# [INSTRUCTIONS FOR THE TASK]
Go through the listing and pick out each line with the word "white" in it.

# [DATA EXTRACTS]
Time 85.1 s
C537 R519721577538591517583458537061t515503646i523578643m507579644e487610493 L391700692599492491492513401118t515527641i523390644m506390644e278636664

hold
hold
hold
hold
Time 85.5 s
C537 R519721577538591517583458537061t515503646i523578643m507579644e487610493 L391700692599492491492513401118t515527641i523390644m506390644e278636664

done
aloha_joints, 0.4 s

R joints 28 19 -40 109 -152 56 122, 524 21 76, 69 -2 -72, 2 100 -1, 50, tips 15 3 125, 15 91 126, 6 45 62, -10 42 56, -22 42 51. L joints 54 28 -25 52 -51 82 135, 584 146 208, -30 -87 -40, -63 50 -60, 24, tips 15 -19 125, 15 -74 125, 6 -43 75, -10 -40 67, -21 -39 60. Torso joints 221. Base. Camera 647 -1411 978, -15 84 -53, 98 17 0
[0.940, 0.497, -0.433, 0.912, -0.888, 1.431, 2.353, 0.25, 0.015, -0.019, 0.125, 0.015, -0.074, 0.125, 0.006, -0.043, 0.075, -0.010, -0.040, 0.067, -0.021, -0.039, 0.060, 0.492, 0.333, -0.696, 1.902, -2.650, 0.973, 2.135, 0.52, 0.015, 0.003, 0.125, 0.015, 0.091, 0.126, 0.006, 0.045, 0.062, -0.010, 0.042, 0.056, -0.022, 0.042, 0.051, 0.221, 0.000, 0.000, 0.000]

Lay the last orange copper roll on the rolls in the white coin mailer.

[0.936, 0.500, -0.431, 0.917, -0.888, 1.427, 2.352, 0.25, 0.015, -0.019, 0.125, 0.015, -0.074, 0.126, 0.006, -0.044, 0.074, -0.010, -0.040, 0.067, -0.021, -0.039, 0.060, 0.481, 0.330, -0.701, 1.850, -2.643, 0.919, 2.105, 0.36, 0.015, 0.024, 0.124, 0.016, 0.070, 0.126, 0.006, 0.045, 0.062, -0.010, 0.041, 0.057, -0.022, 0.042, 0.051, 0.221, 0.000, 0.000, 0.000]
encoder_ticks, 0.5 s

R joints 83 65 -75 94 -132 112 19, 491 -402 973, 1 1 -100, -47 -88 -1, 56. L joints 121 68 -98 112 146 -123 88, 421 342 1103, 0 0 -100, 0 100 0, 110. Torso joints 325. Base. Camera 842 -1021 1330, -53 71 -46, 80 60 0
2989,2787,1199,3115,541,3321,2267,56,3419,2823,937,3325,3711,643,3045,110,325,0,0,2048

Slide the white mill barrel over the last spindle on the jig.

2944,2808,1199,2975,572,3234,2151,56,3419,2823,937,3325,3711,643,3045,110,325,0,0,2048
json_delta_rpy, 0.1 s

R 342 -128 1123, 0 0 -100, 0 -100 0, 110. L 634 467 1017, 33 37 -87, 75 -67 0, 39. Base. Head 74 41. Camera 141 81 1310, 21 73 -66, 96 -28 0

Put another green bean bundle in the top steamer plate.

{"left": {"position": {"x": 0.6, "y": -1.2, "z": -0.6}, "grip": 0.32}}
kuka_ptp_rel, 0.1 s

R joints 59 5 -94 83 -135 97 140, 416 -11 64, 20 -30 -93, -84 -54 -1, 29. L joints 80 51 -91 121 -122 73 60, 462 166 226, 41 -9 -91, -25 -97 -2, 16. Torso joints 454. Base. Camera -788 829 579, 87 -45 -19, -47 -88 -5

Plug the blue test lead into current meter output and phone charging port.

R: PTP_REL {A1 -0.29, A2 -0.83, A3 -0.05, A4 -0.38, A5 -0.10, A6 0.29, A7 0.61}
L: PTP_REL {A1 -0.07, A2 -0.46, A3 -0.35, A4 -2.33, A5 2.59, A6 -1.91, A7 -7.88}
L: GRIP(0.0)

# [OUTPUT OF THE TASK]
Lay the last orange copper roll on the rolls in the white coin mailer.
Slide the white mill barrel over the last spindle on the jig.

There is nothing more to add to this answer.